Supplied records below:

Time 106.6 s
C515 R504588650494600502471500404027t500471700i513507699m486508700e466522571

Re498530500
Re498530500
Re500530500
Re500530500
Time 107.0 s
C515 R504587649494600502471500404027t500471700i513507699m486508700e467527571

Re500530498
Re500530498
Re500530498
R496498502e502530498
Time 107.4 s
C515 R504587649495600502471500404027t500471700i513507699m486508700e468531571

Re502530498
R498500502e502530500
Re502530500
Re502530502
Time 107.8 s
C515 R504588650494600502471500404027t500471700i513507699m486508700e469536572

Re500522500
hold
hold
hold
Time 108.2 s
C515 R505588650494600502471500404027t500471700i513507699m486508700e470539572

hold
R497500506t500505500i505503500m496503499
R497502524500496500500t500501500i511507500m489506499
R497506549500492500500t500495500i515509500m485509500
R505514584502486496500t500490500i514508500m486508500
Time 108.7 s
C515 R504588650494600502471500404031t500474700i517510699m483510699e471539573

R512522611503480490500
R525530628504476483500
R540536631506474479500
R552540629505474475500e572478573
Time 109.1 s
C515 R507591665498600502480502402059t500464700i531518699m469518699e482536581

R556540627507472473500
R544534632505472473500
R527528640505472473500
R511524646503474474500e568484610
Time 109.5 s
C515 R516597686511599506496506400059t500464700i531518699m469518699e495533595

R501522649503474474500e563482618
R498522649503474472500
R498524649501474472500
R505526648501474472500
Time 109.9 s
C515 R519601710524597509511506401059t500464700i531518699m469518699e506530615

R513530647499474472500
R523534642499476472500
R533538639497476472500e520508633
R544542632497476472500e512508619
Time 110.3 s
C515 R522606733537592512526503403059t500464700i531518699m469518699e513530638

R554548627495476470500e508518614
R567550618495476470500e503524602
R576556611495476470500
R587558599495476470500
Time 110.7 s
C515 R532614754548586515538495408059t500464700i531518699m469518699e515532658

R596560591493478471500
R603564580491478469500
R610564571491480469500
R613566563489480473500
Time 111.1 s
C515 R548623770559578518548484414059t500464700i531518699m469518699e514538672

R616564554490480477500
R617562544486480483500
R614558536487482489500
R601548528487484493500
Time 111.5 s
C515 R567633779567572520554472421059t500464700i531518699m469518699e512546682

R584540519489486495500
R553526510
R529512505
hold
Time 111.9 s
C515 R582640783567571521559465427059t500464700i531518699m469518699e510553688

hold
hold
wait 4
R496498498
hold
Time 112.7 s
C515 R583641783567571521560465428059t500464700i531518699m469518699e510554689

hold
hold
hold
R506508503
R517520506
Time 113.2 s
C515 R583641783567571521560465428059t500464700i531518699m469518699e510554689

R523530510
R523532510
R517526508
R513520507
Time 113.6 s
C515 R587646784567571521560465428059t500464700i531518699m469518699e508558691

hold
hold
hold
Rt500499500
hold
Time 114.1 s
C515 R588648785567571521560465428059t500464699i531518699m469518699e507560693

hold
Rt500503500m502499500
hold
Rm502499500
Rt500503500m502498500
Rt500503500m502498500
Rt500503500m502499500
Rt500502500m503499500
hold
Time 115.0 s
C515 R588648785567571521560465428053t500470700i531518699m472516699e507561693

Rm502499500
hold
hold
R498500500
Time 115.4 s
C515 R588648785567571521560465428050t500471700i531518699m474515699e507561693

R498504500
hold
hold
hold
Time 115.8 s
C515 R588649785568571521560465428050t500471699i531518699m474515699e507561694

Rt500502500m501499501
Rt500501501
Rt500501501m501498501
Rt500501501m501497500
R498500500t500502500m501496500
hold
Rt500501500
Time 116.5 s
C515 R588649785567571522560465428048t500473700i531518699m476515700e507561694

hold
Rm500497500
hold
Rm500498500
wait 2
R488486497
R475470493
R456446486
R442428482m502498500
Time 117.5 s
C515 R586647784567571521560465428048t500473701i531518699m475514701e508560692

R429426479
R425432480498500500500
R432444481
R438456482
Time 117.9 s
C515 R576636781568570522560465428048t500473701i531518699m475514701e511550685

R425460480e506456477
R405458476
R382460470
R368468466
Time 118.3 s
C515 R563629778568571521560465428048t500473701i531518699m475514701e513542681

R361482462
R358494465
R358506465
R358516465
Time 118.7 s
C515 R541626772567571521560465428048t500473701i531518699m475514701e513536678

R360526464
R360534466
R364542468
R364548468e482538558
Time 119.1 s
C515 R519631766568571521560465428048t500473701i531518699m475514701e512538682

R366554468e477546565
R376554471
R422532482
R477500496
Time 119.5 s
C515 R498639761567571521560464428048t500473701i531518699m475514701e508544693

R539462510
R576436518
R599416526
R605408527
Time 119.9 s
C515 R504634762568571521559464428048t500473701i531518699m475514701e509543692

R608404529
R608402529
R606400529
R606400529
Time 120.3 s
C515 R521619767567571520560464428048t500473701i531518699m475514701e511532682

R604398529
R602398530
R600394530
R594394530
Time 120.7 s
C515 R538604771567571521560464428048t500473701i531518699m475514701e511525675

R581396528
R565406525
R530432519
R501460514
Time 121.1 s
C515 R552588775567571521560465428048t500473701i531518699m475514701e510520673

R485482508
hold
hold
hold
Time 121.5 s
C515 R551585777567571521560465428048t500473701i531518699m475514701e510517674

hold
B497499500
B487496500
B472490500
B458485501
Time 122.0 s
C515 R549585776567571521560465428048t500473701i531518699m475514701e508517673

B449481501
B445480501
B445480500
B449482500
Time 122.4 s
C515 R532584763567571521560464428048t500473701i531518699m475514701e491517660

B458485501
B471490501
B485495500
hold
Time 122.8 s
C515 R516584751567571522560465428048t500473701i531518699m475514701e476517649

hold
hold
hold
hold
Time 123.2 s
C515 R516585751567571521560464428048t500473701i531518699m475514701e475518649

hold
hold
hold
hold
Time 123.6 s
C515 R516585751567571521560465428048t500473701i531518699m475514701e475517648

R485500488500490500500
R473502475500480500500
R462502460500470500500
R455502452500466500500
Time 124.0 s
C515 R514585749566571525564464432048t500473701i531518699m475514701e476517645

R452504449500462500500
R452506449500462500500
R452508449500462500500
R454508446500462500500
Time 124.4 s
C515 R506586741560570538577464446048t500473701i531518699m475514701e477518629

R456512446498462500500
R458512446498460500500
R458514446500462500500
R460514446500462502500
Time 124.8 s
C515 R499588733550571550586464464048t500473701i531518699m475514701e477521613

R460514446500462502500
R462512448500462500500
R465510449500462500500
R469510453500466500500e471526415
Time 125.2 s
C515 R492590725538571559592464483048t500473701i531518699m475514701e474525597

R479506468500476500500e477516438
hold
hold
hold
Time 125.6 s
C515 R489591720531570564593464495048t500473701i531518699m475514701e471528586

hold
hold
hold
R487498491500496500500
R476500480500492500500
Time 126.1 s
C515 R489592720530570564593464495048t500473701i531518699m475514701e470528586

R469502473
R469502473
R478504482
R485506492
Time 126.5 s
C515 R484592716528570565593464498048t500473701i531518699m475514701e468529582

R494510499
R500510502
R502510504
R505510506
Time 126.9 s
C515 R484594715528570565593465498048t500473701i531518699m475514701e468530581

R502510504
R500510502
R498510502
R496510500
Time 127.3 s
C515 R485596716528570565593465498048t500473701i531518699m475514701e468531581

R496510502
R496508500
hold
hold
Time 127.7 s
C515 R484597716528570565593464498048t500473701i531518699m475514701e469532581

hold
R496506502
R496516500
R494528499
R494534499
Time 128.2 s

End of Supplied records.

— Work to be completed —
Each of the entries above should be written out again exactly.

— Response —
Time 106.6 s
C515 R504588650494600502471500404027t500471700i513507699m486508700e466522571

Re498530500
Re498530500
Re500530500
Re500530500
Time 107.0 s
C515 R504587649494600502471500404027t500471700i513507699m486508700e467527571

Re500530498
Re500530498
Re500530498
R496498502e502530498
Time 107.4 s
C515 R504587649495600502471500404027t500471700i513507699m486508700e468531571

Re502530498
R498500502e502530500
Re502530500
Re502530502
Time 107.8 s
C515 R504588650494600502471500404027t500471700i513507699m486508700e469536572

Re500522500
hold
hold
hold
Time 108.2 s
C515 R505588650494600502471500404027t500471700i513507699m486508700e470539572

hold
R497500506t500505500i505503500m496503499
R497502524500496500500t500501500i511507500m489506499
R497506549500492500500t500495500i515509500m485509500
R505514584502486496500t500490500i514508500m486508500
Time 108.7 s
C515 R504588650494600502471500404031t500474700i517510699m483510699e471539573

R512522611503480490500
R525530628504476483500
R540536631506474479500
R552540629505474475500e572478573
Time 109.1 s
C515 R507591665498600502480502402059t500464700i531518699m469518699e482536581

R556540627507472473500
R544534632505472473500
R527528640505472473500
R511524646503474474500e568484610
Time 109.5 s
C515 R516597686511599506496506400059t500464700i531518699m469518699e495533595

R501522649503474474500e563482618
R498522649503474472500
R498524649501474472500
R505526648501474472500
Time 109.9 s
C515 R519601710524597509511506401059t500464700i531518699m469518699e506530615

R513530647499474472500
R523534642499476472500
R533538639497476472500e520508633
R544542632497476472500e512508619
Time 110.3 s
C515 R522606733537592512526503403059t500464700i531518699m469518699e513530638

R554548627495476470500e508518614
R567550618495476470500e503524602
R576556611495476470500
R587558599495476470500
Time 110.7 s
C515 R532614754548586515538495408059t500464700i531518699m469518699e515532658

R596560591493478471500
R603564580491478469500
R610564571491480469500
R613566563489480473500
Time 111.1 s
C515 R548623770559578518548484414059t500464700i531518699m469518699e514538672

R616564554490480477500
R617562544486480483500
R614558536487482489500
R601548528487484493500
Time 111.5 s
C515 R567633779567572520554472421059t500464700i531518699m469518699e512546682

R584540519489486495500
R553526510
R529512505
hold
Time 111.9 s
C515 R582640783567571521559465427059t500464700i531518699m469518699e510553688

hold
hold
wait 4
R496498498
hold
Time 112.7 s
C515 R583641783567571521560465428059t500464700i531518699m469518699e510554689

hold
hold
hold
R506508503
R517520506
Time 113.2 s
C515 R583641783567571521560465428059t500464700i531518699m469518699e510554689

R523530510
R523532510
R517526508
R513520507
Time 113.6 s
C515 R587646784567571521560465428059t500464700i531518699m469518699e508558691

hold
hold
hold
Rt500499500
hold
Time 114.1 s
C515 R588648785567571521560465428059t500464699i531518699m469518699e507560693

hold
Rt500503500m502499500
hold
Rm502499500
Rt500503500m502498500
Rt500503500m502498500
Rt500503500m502499500
Rt500502500m503499500
hold
Time 115.0 s
C515 R588648785567571521560465428053t500470700i531518699m472516699e507561693

Rm502499500
hold
hold
R498500500
Time 115.4 s
C515 R588648785567571521560465428050t500471700i531518699m474515699e507561693

R498504500
hold
hold
hold
Time 115.8 s
C515 R588649785568571521560465428050t500471699i531518699m474515699e507561694

Rt500502500m501499501
Rt500501501
Rt500501501m501498501
Rt500501501m501497500
R498500500t500502500m501496500
hold
Rt500501500
Time 116.5 s
C515 R588649785567571522560465428048t500473700i531518699m476515700e507561694

hold
Rm500497500
hold
Rm500498500
wait 2
R488486497
R475470493
R456446486
R442428482m502498500
Time 117.5 s
C515 R586647784567571521560465428048t500473701i531518699m475514701e508560692

R429426479
R425432480498500500500
R432444481
R438456482
Time 117.9 s
C515 R576636781568570522560465428048t500473701i531518699m475514701e511550685

R425460480e506456477
R405458476
R382460470
R368468466
Time 118.3 s
C515 R563629778568571521560465428048t500473701i531518699m475514701e513542681

R361482462
R358494465
R358506465
R358516465
Time 118.7 s
C515 R541626772567571521560465428048t500473701i531518699m475514701e513536678

R360526464
R360534466
R364542468
R364548468e482538558
Time 119.1 s
C515 R519631766568571521560465428048t500473701i531518699m475514701e512538682

R366554468e477546565
R376554471
R422532482
R477500496
Time 119.5 s
C515 R498639761567571521560464428048t500473701i531518699m475514701e508544693

R539462510
R576436518
R599416526
R605408527
Time 119.9 s
C515 R504634762568571521559464428048t500473701i531518699m475514701e509543692

R608404529
R608402529
R606400529
R606400529
Time 120.3 s
C515 R521619767567571520560464428048t500473701i531518699m475514701e511532682

R604398529
R602398530
R600394530
R594394530
Time 120.7 s
C515 R538604771567571521560464428048t500473701i531518699m475514701e511525675

R581396528
R565406525
R530432519
R501460514
Time 121.1 s
C515 R552588775567571521560465428048t500473701i531518699m475514701e510520673

R485482508
hold
hold
hold
Time 121.5 s
C515 R551585777567571521560465428048t500473701i531518699m475514701e510517674

hold
B497499500
B487496500
B472490500
B458485501
Time 122.0 s
C515 R549585776567571521560465428048t500473701i531518699m475514701e508517673

B449481501
B445480501
B445480500
B449482500
Time 122.4 s
C515 R532584763567571521560464428048t500473701i531518699m475514701e491517660

B458485501
B471490501
B485495500
hold
Time 122.8 s
C515 R516584751567571522560465428048t500473701i531518699m475514701e476517649

hold
hold
hold
hold
Time 123.2 s
C515 R516585751567571521560464428048t500473701i531518699m475514701e475518649

hold
hold
hold
hold
Time 123.6 s
C515 R516585751567571521560465428048t500473701i531518699m475514701e475517648

R485500488500490500500
R473502475500480500500
R462502460500470500500
R455502452500466500500
Time 124.0 s
C515 R514585749566571525564464432048t500473701i531518699m475514701e476517645

R452504449500462500500
R452506449500462500500
R452508449500462500500
R454508446500462500500
Time 124.4 s
C515 R506586741560570538577464446048t500473701i531518699m475514701e477518629

R456512446498462500500
R458512446498460500500
R458514446500462500500
R460514446500462502500
Time 124.8 s
C515 R499588733550571550586464464048t500473701i531518699m475514701e477521613

R460514446500462502500
R462512448500462500500
R465510449500462500500
R469510453500466500500e471526415
Time 125.2 s
C515 R492590725538571559592464483048t500473701i531518699m475514701e474525597

R479506468500476500500e477516438
hold
hold
hold
Time 125.6 s
C515 R489591720531570564593464495048t500473701i531518699m475514701e471528586

hold
hold
hold
R487498491500496500500
R476500480500492500500
Time 126.1 s
C515 R489592720530570564593464495048t500473701i531518699m475514701e470528586

R469502473
R469502473
R478504482
R485506492
Time 126.5 s
C515 R484592716528570565593464498048t500473701i531518699m475514701e468529582

R494510499
R500510502
R502510504
R505510506
Time 126.9 s
C515 R484594715528570565593465498048t500473701i531518699m475514701e468530581

R502510504
R500510502
R498510502
R496510500
Time 127.3 s
C515 R485596716528570565593465498048t500473701i531518699m475514701e468531581

R496510502
R496508500
hold
hold
Time 127.7 s
C515 R484597716528570565593464498048t500473701i531518699m475514701e469532581

hold
R496506502
R496516500
R494528499
R494534499
Time 128.2 s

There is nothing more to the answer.